決済ごとに異なる入金タイミングを把握しておく
決済手段によって入金のタイミングは異なるため、事前に把握しておくことが重要です。
クレジットカード決済では比較的早期に入金が反映されますが、他の決済方法では確認までに時間差が生じるケースがあります。
例えばコンビニ決済は、購入者が支払いを完了してから実際に入金が確認できるまで、数時間から1日程度かかることがあり、即時発送が難しい場合もあります。
また、後払いサービスでは、入金が「顧客の支払い完了後」や「決済会社の定める締日・支払日」に左右されることが一般的です。
注文キャンセルや未払い時の対応ルールを明確にする
銀行振込やコンビニ払いのような「先払い型」決済では、支払いが完了しない限り取引が成立しません。そのため、非クレジットカード決済を導入する際は、未払い時の対応ルールをあらかじめ整備しておく必要があります。
支払期限を過ぎた注文に対しては、自動キャンセルの設定や顧客へのリマインドメール送信など、効率的な処理体制を構築することで運営負担を軽減できます。
一方、後払い型の決済では、商品発送後に代金を回収するため、未回収リスクをどのようにカバーできるかが重要です。
決済ごとの手数料体系を比較・精査する
決済手段によって手数料体系は大きく異なるため、コスト構造を精査した上で導入を検討する必要があります。

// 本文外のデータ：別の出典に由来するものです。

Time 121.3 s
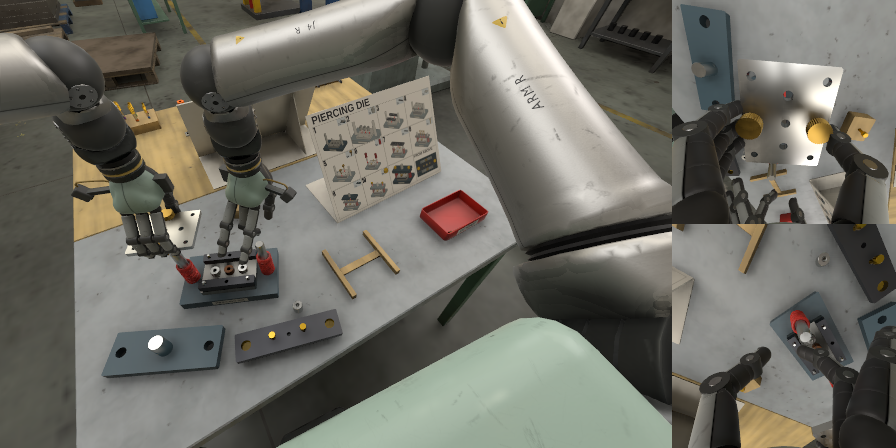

一部の決済方法はクレジットカード決済に比べて手数料が高めに設定されており、収益性に影響する場合があります。
例えば、後払い決済では、売り上げの3.5~4.0%前後が手数料として差し引かれるケースが多く、コンビニ払いでは1件当たり数十円の固定費が発生します。
商品単価が低い、または利益率が薄い商材を扱っているストアでは、これらの費用が粗利を圧迫するリスクがあるため、特に注意が必要です。
顧客対応・サポート体制を整える
クレジットカード以外の決済手段では、顧客からの問い合わせが発生しやすくなるため、サポート体制の整備が欠かせません。FAQの整備や自動返信メールの設定、カスタマーサポートの拡充、注意事項の明記などの対応を実施しましょう。
特に手続きの多い支払い方法では、顧客の操作ミスや認識の違いによるトラブルが起こりやすくなります。
例えばコンビニ決済では「払込番号を忘れた」「支払完了後の確認メールが届かない」などの問い合わせが想定されます。また、後払いでは、請求書の送付時期や支払期日をめぐる誤解が起こることもあります。
Amazon Payに関するQ&A
最後に、Amazon Payに関するよくある質問とその回答を紹介します。
Amazon Payを導入していたときの情報はどうなるのか
ShopifyでのAmazon Pay提供が終了した後も、過去に発生した取引データはAmazon Seller Centralの管理画面から確認・管理が可能です。
注文ごとの決済状況や請求先住所、売上金額などの詳細情報も、Amazonのダッシュボードを通じて引き続き閲覧できます。
ShopifyでAmazon Payに代わる「Amazonアカウント支払い」はあるか
現時点で、Shopify上でAmazonアカウントと直接連携した支払い方法は提供されていません。
代替手段としては、PayPalやShop Pay(Shopify Payments)など、使いやすさと信頼性を兼ね備えた決済サービスの導入がおすすめです。
「Amazonアカウントでの支払い」は利用できなくなりましたが、同等の利便性を持つ決済手段を併用することで、顧客の離脱を最小限に抑えられます。
ShopifyのテーマやアプリにAmazon Pay関連の設定が残っていたらどうすべきか
Amazon Pay提供終了後も、テーマやアプリ内に関連ボタンや設定が残っている場合は、非表示設定やコードの削除を行う必要があります。
決済設定からAmazon Payを削除した上で、テーマのカスタマイズ画面やコード編集機能を使って不要な表示を取り除くことで、顧客の混乱や表示エラーを防げます。
操作に不安がある場合は、Shopifyサポートやテーマ提供者に相談することをおすすめします。